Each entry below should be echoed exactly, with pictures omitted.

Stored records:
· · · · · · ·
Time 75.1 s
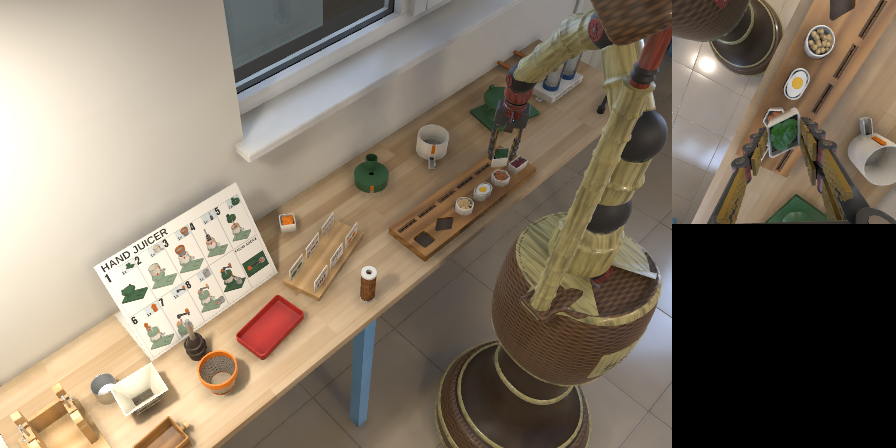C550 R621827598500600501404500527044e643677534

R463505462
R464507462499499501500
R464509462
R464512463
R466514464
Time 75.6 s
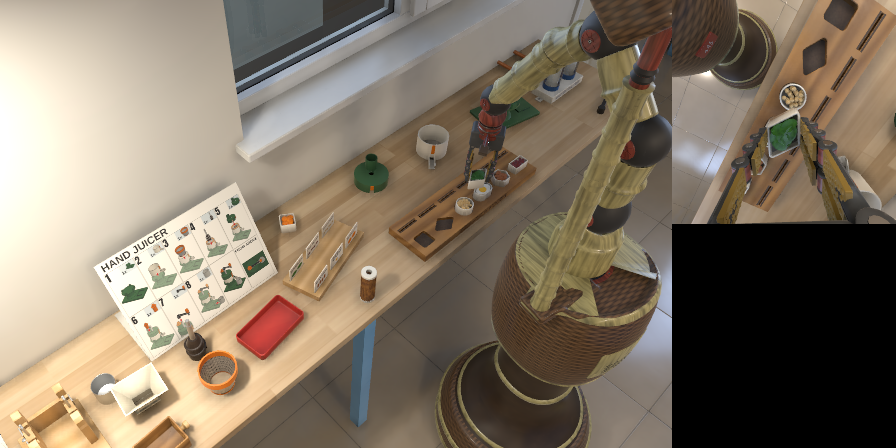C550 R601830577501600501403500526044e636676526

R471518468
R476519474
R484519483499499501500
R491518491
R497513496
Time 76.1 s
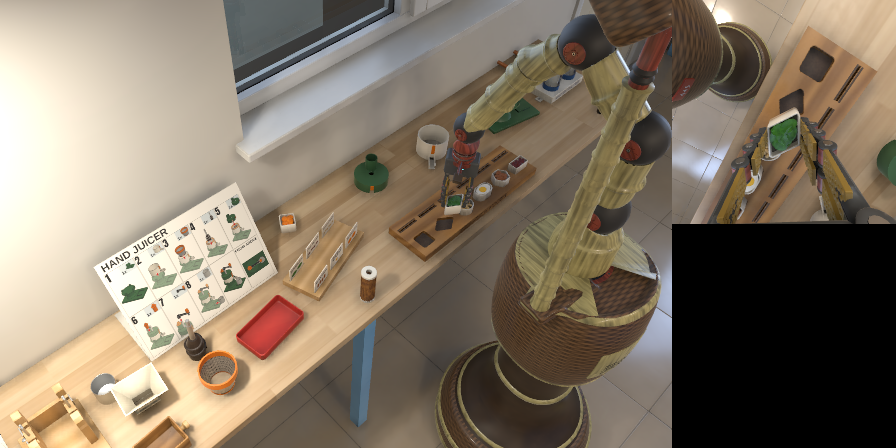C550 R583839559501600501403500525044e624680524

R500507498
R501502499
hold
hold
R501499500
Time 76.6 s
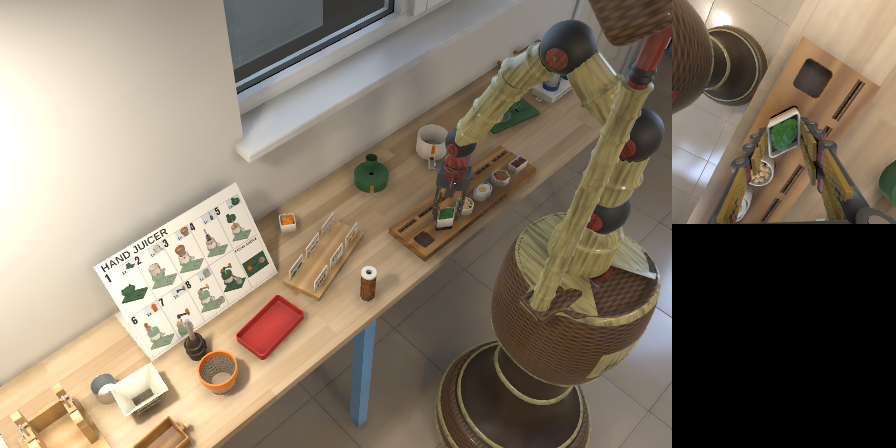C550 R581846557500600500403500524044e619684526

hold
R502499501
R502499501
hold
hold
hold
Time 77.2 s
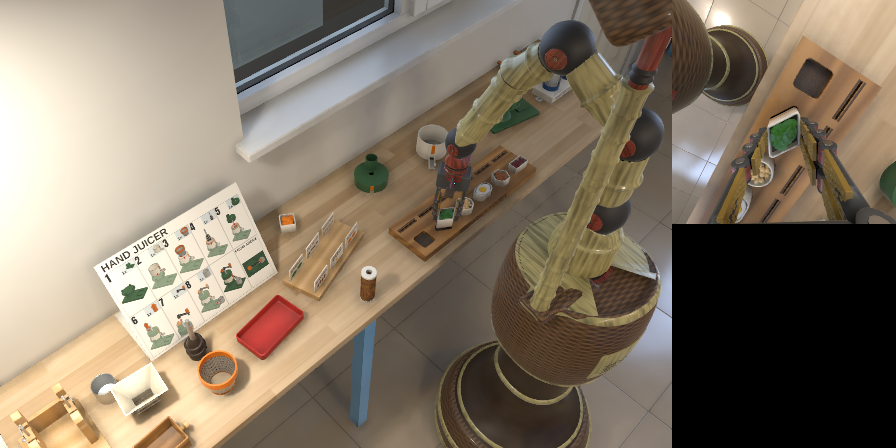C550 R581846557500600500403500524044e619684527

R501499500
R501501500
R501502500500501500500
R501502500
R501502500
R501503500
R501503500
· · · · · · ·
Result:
Time 75.1 s
C550 R621827598500600501404500527044e643677534

R463505462
R464507462499499501500
R464509462
R464512463
R466514464
Time 75.6 s
C550 R601830577501600501403500526044e636676526

R471518468
R476519474
R484519483499499501500
R491518491
R497513496
Time 76.1 s
C550 R583839559501600501403500525044e624680524

R500507498
R501502499
hold
hold
R501499500
Time 76.6 s
C550 R581846557500600500403500524044e619684526

hold
R502499501
R502499501
hold
hold
hold
Time 77.2 s
C550 R581846557500600500403500524044e619684527

R501499500
R501501500
R501502500500501500500
R501502500
R501502500
R501503500
R501503500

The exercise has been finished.